Awadzi K, Edwards G, Opoku N O, Ardrey A E, Favager S, Addy E T, Attah S K, Yamuah L K, Quartey B T
Onchocerciasis Chemotherapy Research Centre (OCRC), Hohoe Hospital, P. O. Box 144, Hohoe, Ghana.
Ann Trop Med Parasitol. 2004 Sep;98(6):595-614. doi: 10.1179/000349804225021370.

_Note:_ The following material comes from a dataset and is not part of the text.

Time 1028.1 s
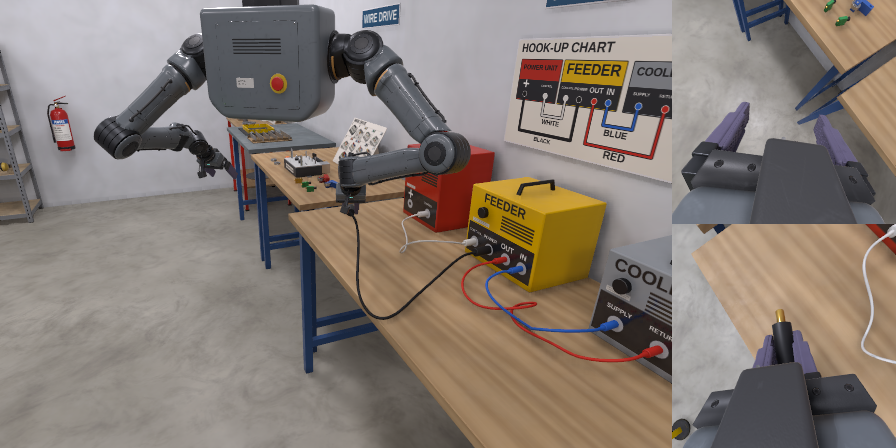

Two randomized, double-blind, placebo-controlled trials, in which levamisole (2.5 mg/kg) was given alone or co-administered with ivermectin (200 microg/kg) or albendazole (400 mg), were conducted. In Trial 1, safety and drug-drug interaction were explored in 42 healthy male volunteers. During Trial 2, the safety of the same treatment regimens and their efficacy against the adult worms and microfilariae of Onchocerca volvulus were investigated in 66 infected subjects of both sexes. Safety was determined from the results of detailed clinical and laboratory examinations before treatment, during hospitalization and on day 30. The pharmacokinetic parameters for levamisole alone and the combinations were determined in Trial 1 and then compared with historical data for ivermectin and albendazole, given as single agents, to determine if drug-drug interaction had occurred. The level of efficacy against the adult worms was determined by the examination of histology sections of nodules excised 6 months posttreatment and from the changes seen in the levels of microfilaridermia within a year of treatment. Microfilaricidal efficacy was estimated from the reductions in the levels of microfilaridermia between day 0 (1 day pre-treatment) and day 30. Although the regimens were generally well tolerated, there were unexpected adverse effects in both healthy volunteers and infected subjects. Clinically significant drug-drug interactions resulted in an increase in the bio-availability of ivermectin but a reduction in that of albendazole when these drugs were co-administered with levamisole. Levamisole given alone or with albendazole had little effect on O. volvulus. The combination of levamisole with ivermectin was neither macrofilaricidal nor more effective against the microfilariae and the adult worms than ivermectin alone. The pathogenesis of the adverse events and the drug-drug interactions are discussed.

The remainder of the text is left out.